A large, vibrantly blue bunting, the male Blue Grosbeak sings a rich, warbling song from trees and roadside wires. A bird of shrubby habitats, these richly colored birds can be hard to spot unless you hear them singing first. They are widespread but not abundant across the southern U.S., and are expanding their range.
Breeding males are a beautiful, deep blue overall, with chestnut wingbars. Females and non-breeding males are a cinnamon color overall, with brown wingbars. They are larger than an Indigo Bunting, but slightly smaller than a Brown-headed Cowbird. They’re a stocky songbird with a very large, triangular bill that seems to cover the entire front of its face, from throat to forehead.


Blue Grosbeaks are characteristic species of old fields beginning to grow back into woodland. They breed in areas covered in a mix of grass and shrubs, with usually a few taller trees. In more-arid areas, they often use the shrubby growth along watercourses.
They’re unobtrusive despite their bright colors, although in summer males frequently sing their pleasant, rich, warbling songs. Often they sing while perched at high points in the shrubs and small trees of their generally open or shrubby habitats. Listen for their loud, almost metallic chink call. Also watch for this species’ odd habit of twitching its tail sideways.

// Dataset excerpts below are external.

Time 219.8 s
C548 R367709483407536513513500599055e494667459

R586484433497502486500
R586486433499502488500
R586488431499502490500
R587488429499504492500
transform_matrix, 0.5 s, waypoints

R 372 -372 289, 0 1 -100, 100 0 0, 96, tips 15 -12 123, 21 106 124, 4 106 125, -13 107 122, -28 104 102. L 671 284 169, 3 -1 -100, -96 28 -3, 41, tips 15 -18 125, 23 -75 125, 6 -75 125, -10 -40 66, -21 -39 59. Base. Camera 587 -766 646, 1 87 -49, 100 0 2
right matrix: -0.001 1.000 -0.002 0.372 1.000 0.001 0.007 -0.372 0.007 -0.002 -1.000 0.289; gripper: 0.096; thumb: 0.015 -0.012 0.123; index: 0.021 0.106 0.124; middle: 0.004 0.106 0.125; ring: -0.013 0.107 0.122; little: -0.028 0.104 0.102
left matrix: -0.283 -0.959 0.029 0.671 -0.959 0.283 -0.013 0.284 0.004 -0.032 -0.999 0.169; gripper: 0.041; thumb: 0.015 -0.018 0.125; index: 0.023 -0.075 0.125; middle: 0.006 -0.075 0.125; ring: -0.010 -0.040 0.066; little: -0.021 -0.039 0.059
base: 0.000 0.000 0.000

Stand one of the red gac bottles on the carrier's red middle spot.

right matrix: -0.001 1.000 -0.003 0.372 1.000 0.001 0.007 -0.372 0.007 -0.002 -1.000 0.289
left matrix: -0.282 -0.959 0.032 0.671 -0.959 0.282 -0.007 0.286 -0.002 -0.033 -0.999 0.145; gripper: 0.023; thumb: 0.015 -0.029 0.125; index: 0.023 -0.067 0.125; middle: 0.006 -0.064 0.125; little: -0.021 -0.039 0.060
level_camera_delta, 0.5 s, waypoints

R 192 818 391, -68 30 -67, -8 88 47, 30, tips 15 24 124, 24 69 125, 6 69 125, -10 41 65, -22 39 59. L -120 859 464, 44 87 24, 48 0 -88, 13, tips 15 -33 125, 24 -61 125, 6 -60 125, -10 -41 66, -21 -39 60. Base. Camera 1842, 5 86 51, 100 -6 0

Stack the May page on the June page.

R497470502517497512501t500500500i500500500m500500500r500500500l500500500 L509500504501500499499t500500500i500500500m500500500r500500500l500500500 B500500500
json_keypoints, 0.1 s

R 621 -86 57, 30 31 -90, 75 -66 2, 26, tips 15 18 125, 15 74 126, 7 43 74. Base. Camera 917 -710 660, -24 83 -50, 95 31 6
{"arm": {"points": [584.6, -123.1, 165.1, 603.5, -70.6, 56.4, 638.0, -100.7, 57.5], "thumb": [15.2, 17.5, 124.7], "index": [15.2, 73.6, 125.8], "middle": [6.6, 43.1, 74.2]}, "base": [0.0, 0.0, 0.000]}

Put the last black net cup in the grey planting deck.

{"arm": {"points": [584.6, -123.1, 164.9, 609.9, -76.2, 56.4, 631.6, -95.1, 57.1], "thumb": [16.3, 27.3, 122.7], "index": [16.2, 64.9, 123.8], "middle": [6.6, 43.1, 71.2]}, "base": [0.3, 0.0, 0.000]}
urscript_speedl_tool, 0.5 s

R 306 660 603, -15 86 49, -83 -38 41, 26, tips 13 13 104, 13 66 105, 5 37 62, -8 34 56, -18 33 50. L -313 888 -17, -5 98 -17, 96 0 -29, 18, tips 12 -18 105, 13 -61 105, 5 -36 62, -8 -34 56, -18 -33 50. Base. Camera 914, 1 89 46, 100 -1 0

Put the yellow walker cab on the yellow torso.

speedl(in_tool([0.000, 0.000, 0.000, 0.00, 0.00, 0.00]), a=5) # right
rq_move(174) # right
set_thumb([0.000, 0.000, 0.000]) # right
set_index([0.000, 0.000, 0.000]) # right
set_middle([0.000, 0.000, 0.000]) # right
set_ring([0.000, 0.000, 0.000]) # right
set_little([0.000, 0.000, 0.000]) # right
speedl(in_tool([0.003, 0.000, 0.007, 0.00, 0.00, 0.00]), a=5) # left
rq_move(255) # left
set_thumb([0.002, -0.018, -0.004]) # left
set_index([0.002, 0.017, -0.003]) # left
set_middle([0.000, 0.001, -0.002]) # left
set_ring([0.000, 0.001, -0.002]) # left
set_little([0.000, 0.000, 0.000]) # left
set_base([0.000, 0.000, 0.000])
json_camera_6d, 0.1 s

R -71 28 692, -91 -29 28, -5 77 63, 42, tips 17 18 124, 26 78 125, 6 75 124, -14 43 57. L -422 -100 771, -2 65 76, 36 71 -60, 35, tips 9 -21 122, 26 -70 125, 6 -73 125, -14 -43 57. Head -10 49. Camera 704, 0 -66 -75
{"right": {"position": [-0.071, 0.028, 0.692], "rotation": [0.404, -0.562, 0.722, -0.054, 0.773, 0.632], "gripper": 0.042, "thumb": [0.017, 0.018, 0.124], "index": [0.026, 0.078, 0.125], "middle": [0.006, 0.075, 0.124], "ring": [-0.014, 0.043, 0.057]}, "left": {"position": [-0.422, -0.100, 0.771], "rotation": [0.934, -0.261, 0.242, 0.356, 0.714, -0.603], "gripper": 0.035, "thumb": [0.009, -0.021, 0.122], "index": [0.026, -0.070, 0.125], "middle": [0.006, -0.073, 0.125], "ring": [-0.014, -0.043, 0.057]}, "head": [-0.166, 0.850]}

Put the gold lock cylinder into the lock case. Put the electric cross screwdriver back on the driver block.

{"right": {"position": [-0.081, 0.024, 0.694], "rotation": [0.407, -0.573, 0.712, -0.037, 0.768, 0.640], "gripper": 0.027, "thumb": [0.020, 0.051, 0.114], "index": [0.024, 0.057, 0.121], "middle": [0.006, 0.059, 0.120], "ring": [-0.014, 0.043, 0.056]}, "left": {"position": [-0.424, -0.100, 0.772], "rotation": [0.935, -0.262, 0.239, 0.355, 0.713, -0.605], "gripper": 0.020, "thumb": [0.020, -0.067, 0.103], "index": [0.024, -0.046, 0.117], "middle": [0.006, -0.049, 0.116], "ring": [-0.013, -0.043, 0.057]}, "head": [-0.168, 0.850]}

Although they feed mostly on insects (especially grasshoppers and crickets), Blue Grosbeaks also eat other invertebrates such as snails, along with the seeds of wild and cultivated grains. Their insect diet includes beetles, bugs, cicadas, treehoppers, and caterpillars. The grain portion of their diet includes seeds of bristlegrass, panicgrass, wheat, oats, rice, corn, and alfalfa. They hover and glean food from foliage, sally out for flying insects from a perch, and even hunt for insects on the ground. Before feeding an insect to their nestlings, they remove the head, wings, and most of the legs.


Males arrive on the breeding grounds early in the season and form feeding flocks before females arrive. Each breeding pair defends a territory 2-20 acres in size during nest building and incubation, allowing the territory to shrink once the nestlings hatch. Blue Grosbeaks usually build their nests low in small trees, shrubs, tangles of vines, briars, or other vegetation, often near open areas or roads.
The female probably does most of the construction, but males sometimes build nests as well. The compact, cup-shaped nest is woven from twigs, bark strips, rootlets, cotton, rags, newspaper, string cellophane, snakeskin, dead leaves, or other materials. The inner cup measures 2–3 inches across and about 2 inches deep, and is often lined with rootlets, hair, and fine grasses. Each clutch has 3-5 eggs and they raise 1-2 broods. Hatchlings are helpless, with brownish-gray down and closed eyes, but they mature quickly, leaving the nest in approximately 10 days. Blue Grosbeaks are unfortunately heavily parasitized by cowbirds, which lay their own eggs in the grosbeak’s nest.
Fun Fact: The oldest Blue Grosbeak on record was a male and at least 10 years, 11 months old when he was recaptured and rereleased during banding operations in Ohio in 2017.